Xia Qingyi menatap senyum mewah Li Jing.
Li Jing menatapnya dengan mata cerah, "Kamu adalah adik perempuan Pengacara Mo. Kamu seharusnya tahu lebih banyak tentang Pengacara Mo daripada kami, kan?"
Xia Qingyi menggelengkan kepalanya, “Sebenarnya aku tidak tahu banyak tentang dia. Saya baru saja kembali dari luar negeri. Kami… jarang bertemu di masa lalu".
"Tapi... kau adiknya?"
“Saya diadopsi... Saya diadopsi di Amerika ketika saya masih remaja. Saat itu, dia berada di negara ini. Jadi, kami tidak pernah punya kesempatan untuk bertemu".
__ADS_1
Xia Qingyi merasa bahwa dia sudah terbiasa berbohong sekarang sehingga dia sama sekali tidak malu ketika dia harus berbohong.
"Jika begitu ..." Li Jing menghela nafas.
Xia Qingyi melanjutkan dengan santai, “Pengacara Mo tidak berbeda di rumah dan di tempat kerja. Jika dia tidak tidur, dia bekerja di ruang kerja. Dia agak membosankan. Kami bahkan tidak memasak ketika kami lapar.
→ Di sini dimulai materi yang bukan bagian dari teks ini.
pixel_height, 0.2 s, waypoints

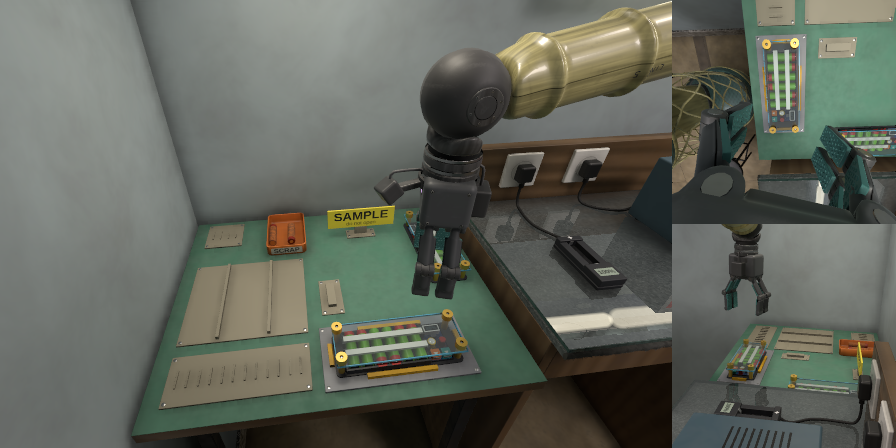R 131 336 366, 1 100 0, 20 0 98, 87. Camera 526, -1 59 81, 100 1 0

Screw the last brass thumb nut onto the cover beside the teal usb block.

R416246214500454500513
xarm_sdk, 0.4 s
Kami cenderung makan di luar sebagai gantinya".
Li Jing sangat senang mendengar semua ini.
Dia bertanya dengan senyum cerah dan malu-malu, "Lalu ... apakah dia sangat tampan ketika dia mengenakan pakaian kasual di rumah?"
Xia Qingyi tertawa. “Tidak ada banyak perbedaan… Dia terlihat seperti biasanya dengan pakaiannya".
"Bagaimana mungkin?"
“Kenapa tidak… Bagaimana kalau… Aku akan memotret dan menunjukkannya padamu suatu hari nanti".
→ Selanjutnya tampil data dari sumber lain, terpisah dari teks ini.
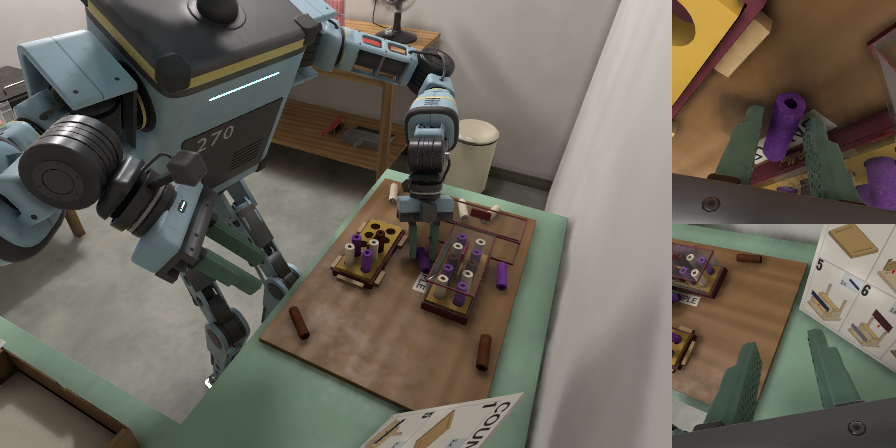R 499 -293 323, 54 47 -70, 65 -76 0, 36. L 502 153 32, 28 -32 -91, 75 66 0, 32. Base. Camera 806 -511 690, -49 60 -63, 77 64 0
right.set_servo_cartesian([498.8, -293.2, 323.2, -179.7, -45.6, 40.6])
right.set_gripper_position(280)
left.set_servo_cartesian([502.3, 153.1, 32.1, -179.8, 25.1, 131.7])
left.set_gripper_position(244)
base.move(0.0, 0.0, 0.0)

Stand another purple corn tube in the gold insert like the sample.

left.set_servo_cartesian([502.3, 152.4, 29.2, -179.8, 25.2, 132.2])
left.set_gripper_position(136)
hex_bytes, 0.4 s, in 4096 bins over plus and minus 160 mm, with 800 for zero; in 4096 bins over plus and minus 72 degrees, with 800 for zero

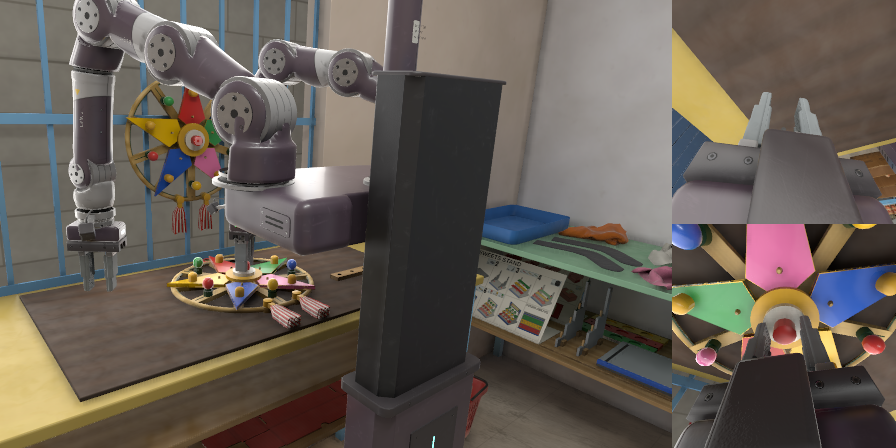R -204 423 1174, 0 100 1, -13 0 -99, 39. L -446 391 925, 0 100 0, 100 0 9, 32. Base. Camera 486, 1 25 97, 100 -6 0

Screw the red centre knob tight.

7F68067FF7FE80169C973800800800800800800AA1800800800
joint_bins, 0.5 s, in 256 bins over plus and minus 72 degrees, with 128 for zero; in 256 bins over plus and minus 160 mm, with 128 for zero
Bagi Li Jing, Xia Qingyi jauh lebih ramah daripada Pengacara Mo. Semakin banyak dia berbicara dengan Xia Qingyi, semakin nyaman perasaannya.
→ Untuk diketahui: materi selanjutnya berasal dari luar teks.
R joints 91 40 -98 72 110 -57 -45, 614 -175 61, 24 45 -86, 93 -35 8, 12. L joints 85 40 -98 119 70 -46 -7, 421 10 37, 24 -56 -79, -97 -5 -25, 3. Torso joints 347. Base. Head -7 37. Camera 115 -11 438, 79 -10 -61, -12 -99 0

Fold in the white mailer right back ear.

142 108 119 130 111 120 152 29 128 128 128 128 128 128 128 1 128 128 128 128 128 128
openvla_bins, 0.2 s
Dia sangat santai dan tidak canggung, terlepas dari latar belakangnya. Dia selalu tersenyum. Bahkan ketika dia berbicara tentang kakak laki-lakinya di belakang punggungnya, dia tersenyum.
Xia Qingyi duduk di kursi di sebelah Li Jing. Dia duduk di sisi Li Jing saat dia bekerja.
Meskipun tidak ada banyak perbedaan dibandingkan berada di kantor dengan Mo Han, keuntungan tinggal di sini adalah bahwa Li Jing akan mengobrol dengannya sesekali sehingga dia tidak bosan sendiri.
__ADS_1
Beberapa rekan Mo Han di firma hukum akan menyambutnya atau bahkan mengobrol dengannya ketika mereka lewat.
Bagaimanapun, itu lebih baik daripada menghadapi kakak laki-lakinya yang gila kerja d tidak pernah berbicara.